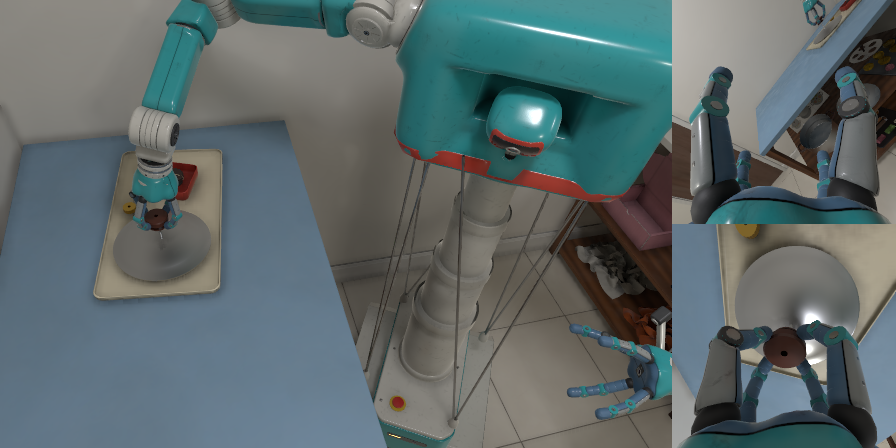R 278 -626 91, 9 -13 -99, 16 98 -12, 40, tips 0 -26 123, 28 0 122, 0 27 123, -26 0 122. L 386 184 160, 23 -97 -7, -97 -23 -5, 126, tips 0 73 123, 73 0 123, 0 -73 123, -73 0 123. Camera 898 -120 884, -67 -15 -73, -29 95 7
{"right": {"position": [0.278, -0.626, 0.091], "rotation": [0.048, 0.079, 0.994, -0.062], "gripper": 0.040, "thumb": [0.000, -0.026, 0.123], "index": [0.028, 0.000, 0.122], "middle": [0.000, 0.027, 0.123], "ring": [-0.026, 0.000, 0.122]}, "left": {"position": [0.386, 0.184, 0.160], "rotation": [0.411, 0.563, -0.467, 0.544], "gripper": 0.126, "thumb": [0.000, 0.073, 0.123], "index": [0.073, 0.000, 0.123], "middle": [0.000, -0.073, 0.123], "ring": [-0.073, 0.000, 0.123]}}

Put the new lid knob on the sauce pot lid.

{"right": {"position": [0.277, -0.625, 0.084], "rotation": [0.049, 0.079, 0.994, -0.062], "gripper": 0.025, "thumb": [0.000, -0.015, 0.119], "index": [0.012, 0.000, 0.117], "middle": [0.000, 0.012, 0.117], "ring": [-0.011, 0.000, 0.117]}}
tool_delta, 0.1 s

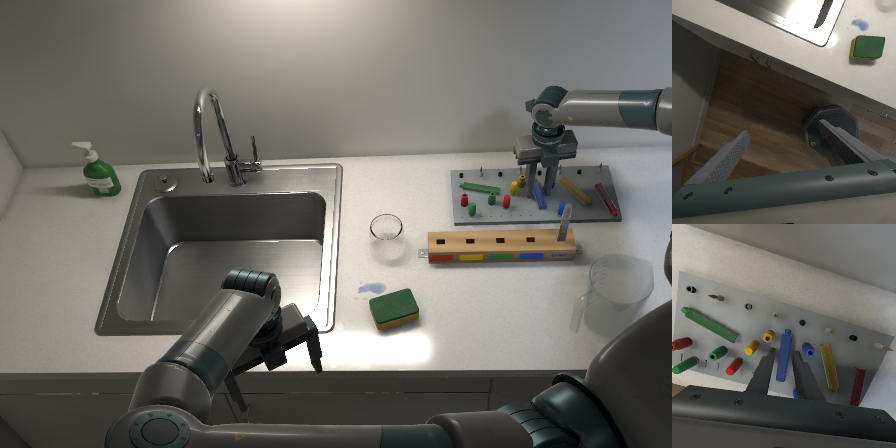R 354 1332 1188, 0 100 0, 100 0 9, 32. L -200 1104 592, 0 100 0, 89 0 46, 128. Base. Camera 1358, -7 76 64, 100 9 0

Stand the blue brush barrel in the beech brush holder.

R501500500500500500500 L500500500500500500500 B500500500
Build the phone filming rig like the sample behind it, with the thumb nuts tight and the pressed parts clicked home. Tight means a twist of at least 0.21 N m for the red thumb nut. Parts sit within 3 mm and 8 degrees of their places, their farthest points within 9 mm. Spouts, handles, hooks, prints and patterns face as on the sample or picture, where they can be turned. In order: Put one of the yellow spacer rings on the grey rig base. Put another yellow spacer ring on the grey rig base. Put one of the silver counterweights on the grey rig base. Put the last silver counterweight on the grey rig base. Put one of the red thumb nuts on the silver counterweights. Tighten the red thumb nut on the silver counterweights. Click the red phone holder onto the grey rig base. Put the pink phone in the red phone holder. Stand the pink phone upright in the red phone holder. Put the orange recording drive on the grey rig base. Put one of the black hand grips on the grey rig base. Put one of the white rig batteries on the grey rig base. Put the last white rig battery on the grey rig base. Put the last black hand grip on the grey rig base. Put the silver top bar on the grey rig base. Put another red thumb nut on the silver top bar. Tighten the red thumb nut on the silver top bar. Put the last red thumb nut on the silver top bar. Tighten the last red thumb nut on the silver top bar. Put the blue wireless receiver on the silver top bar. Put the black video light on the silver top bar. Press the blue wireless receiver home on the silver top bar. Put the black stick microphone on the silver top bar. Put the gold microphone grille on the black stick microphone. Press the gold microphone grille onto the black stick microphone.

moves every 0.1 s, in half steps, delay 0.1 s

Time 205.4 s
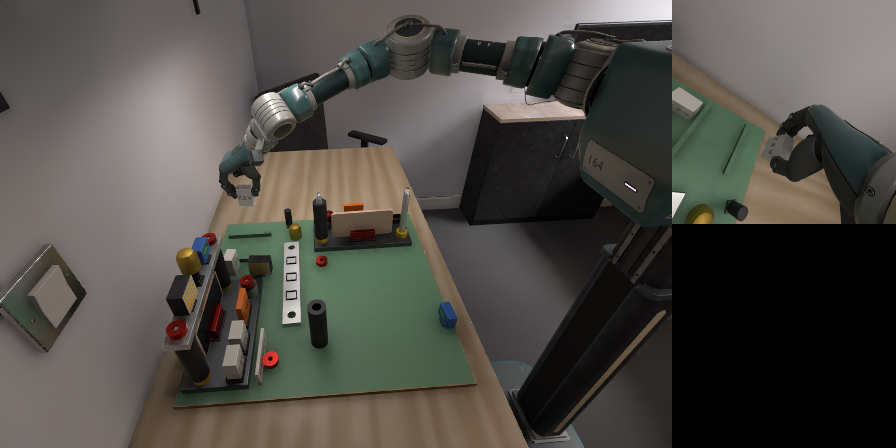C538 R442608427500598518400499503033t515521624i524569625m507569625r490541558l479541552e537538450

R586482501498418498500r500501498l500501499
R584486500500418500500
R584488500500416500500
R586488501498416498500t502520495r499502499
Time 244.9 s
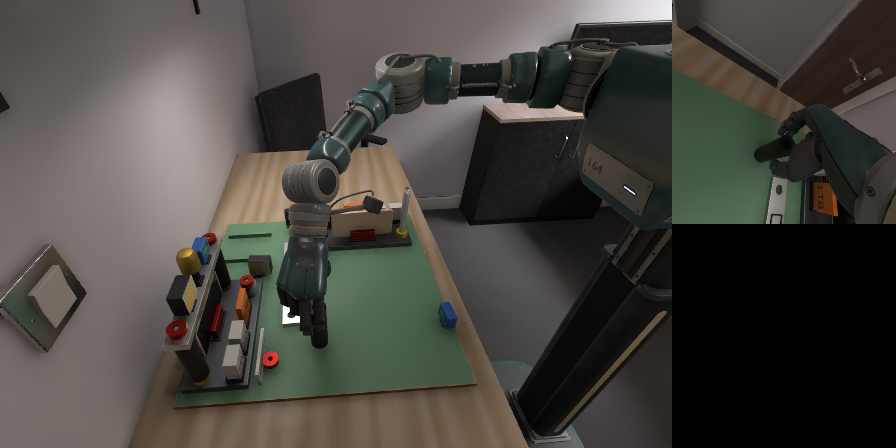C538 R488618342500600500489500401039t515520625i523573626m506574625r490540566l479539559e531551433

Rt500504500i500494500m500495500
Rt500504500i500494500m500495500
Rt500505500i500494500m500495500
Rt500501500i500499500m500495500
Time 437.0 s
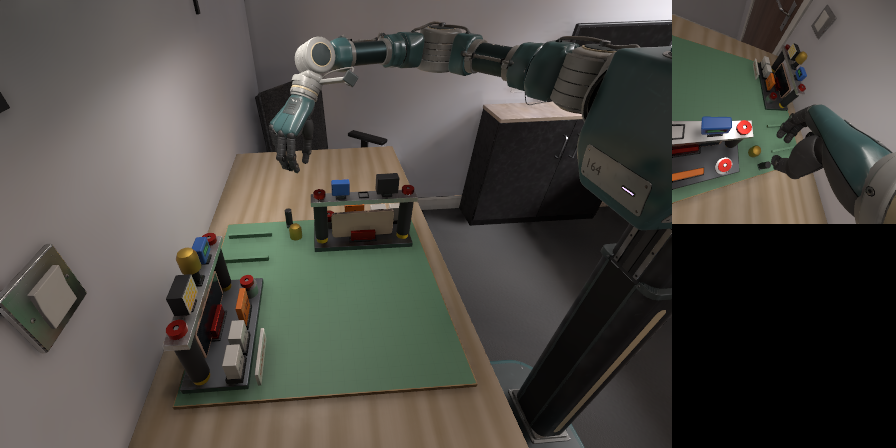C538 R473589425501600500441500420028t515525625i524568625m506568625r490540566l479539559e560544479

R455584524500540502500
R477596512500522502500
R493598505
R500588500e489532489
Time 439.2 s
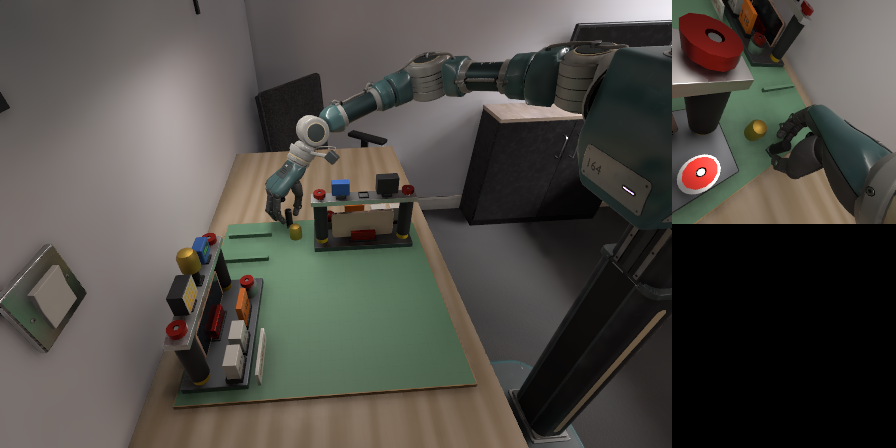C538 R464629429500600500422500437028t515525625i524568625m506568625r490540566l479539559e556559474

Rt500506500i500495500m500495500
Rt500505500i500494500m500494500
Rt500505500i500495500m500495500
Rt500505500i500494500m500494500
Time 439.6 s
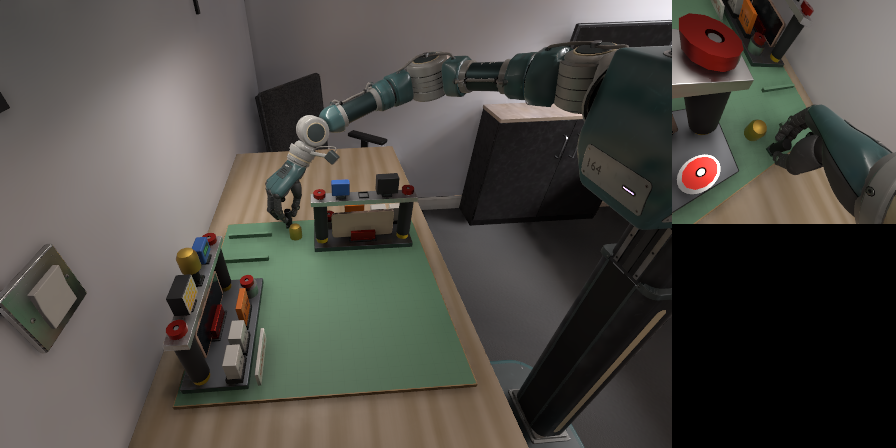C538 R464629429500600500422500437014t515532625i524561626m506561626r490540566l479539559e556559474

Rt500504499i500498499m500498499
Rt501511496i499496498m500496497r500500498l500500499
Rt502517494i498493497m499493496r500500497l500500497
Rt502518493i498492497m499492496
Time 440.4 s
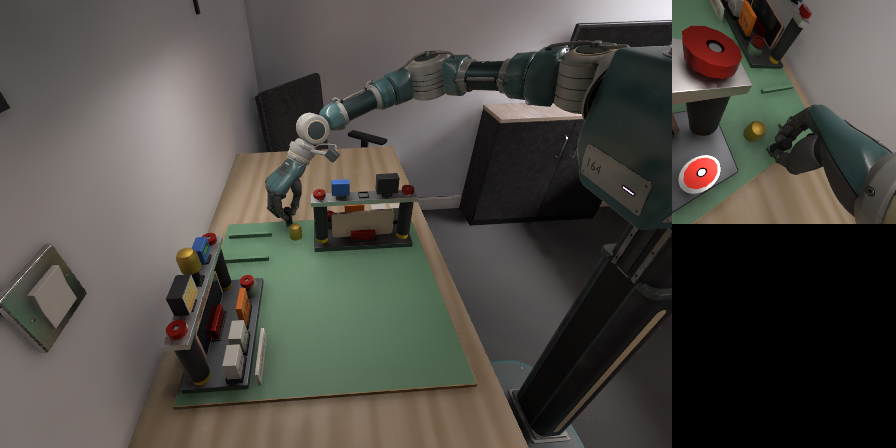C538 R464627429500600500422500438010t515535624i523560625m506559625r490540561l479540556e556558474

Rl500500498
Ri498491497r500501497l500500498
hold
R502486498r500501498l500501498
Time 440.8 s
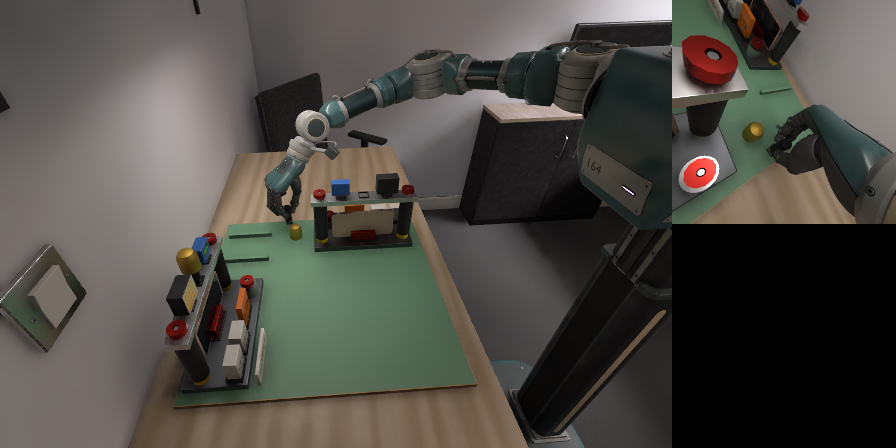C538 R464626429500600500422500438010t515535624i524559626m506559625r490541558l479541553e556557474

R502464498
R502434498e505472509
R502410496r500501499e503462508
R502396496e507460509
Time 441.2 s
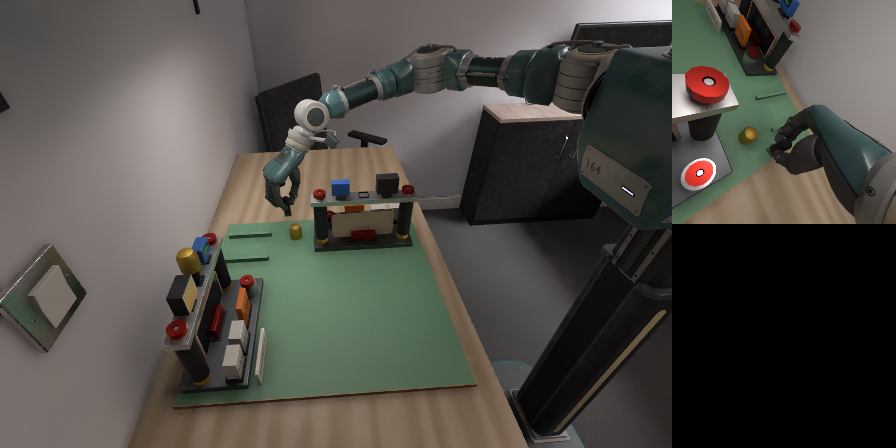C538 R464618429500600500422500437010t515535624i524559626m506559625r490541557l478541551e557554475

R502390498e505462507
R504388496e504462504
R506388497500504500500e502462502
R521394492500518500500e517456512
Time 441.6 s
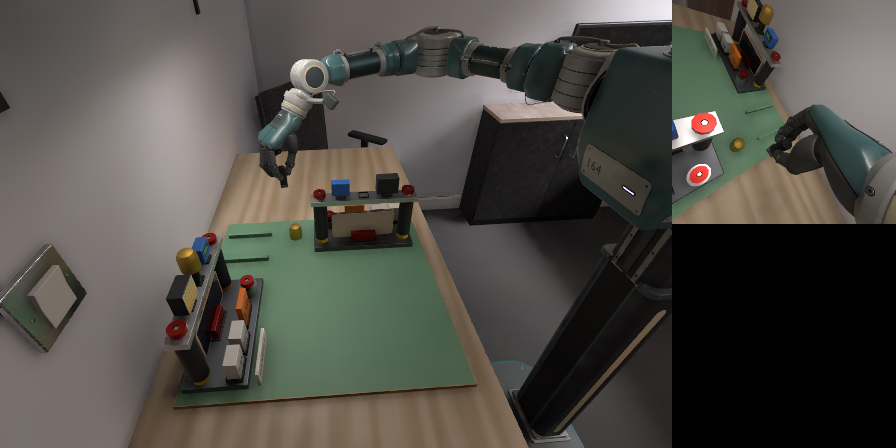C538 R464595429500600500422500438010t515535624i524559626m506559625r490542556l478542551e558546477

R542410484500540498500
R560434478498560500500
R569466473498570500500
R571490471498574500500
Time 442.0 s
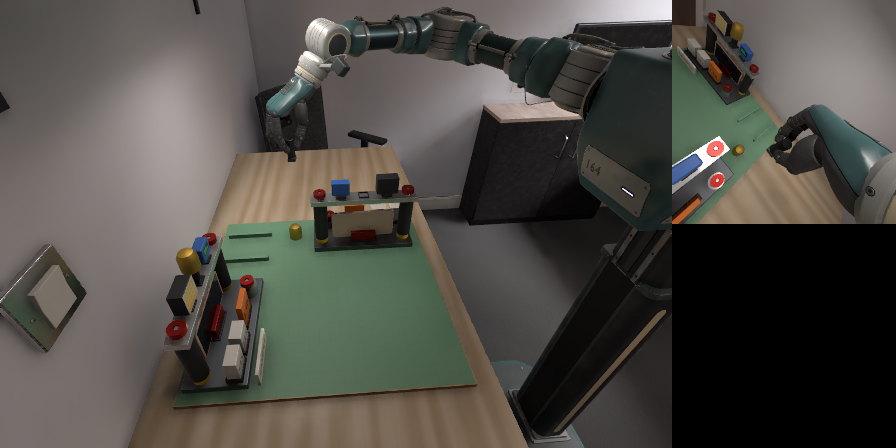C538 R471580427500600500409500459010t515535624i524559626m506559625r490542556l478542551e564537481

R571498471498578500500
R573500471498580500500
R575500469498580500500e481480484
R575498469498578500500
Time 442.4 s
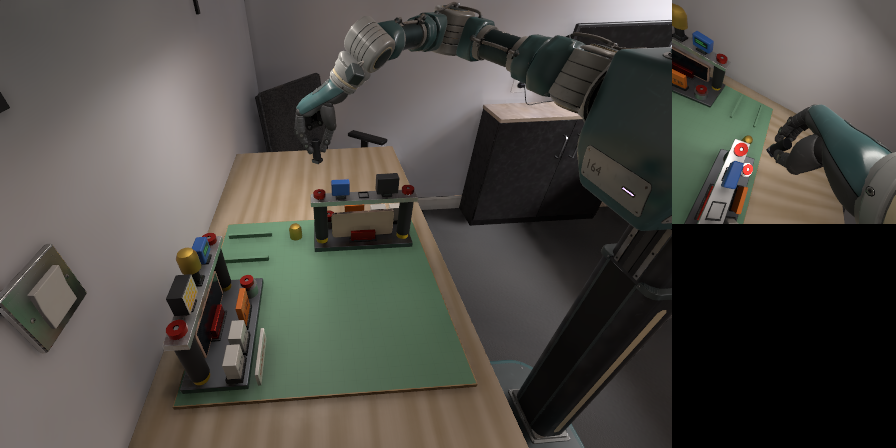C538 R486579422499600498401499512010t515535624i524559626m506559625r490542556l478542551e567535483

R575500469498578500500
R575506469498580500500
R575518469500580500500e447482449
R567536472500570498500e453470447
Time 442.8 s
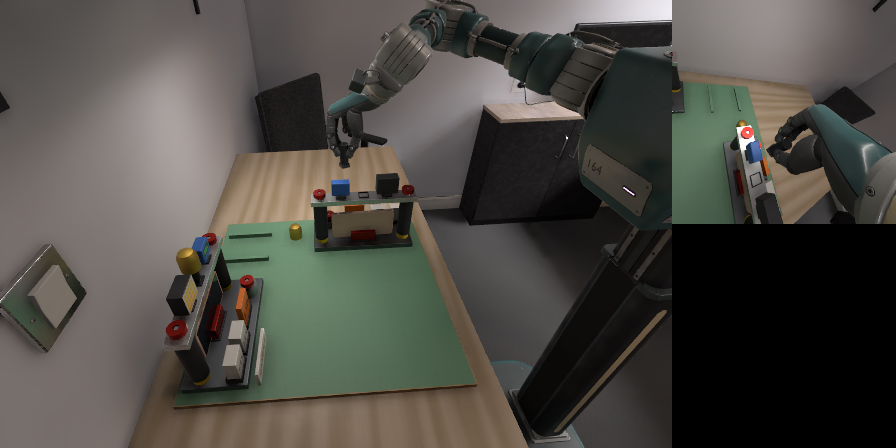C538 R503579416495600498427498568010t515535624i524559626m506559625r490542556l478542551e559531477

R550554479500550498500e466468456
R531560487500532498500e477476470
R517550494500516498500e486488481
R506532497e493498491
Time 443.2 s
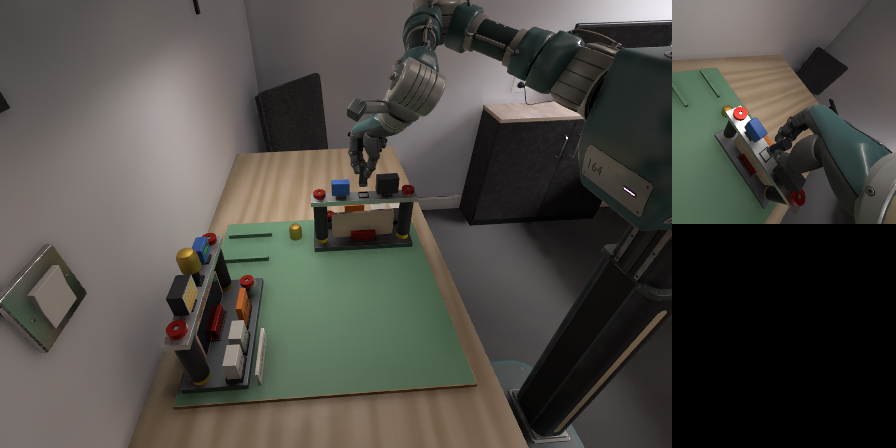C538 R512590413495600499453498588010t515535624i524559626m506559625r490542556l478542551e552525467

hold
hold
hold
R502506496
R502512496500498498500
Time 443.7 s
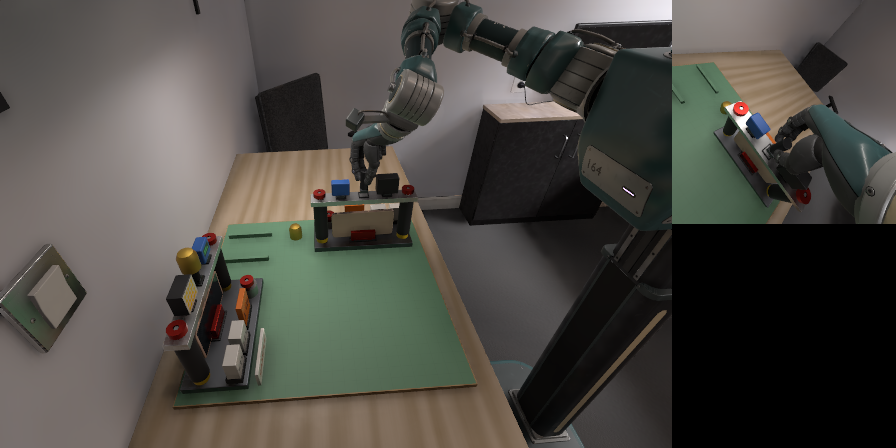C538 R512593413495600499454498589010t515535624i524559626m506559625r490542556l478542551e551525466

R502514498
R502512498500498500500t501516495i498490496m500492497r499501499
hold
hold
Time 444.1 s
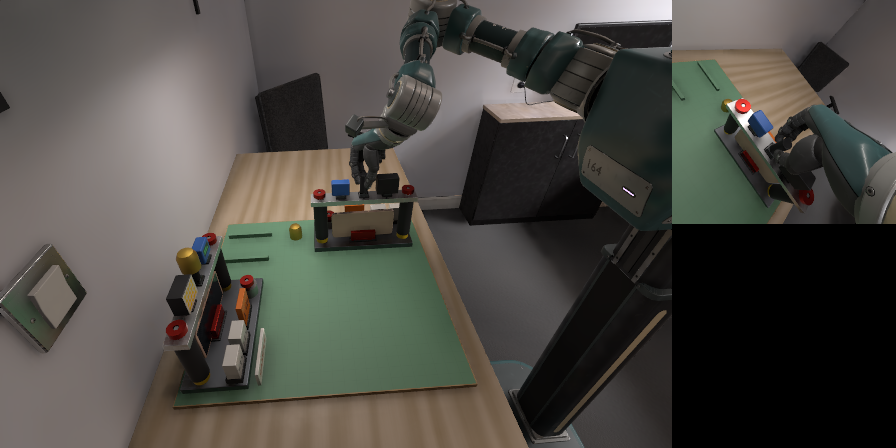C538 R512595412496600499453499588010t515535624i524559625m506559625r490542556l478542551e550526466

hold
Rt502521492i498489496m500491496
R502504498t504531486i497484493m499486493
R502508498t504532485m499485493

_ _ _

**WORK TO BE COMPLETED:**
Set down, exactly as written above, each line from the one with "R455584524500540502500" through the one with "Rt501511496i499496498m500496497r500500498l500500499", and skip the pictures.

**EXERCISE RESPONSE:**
R455584524500540502500
R477596512500522502500
R493598505
R500588500e489532489
Time 439.2 s
C538 R464629429500600500422500437028t515525625i524568625m506568625r490540566l479539559e556559474

Rt500506500i500495500m500495500
Rt500505500i500494500m500494500
Rt500505500i500495500m500495500
Rt500505500i500494500m500494500
Time 439.6 s
C538 R464629429500600500422500437014t515532625i524561626m506561626r490540566l479539559e556559474

Rt500504499i500498499m500498499
Rt501511496i499496498m500496497r500500498l500500499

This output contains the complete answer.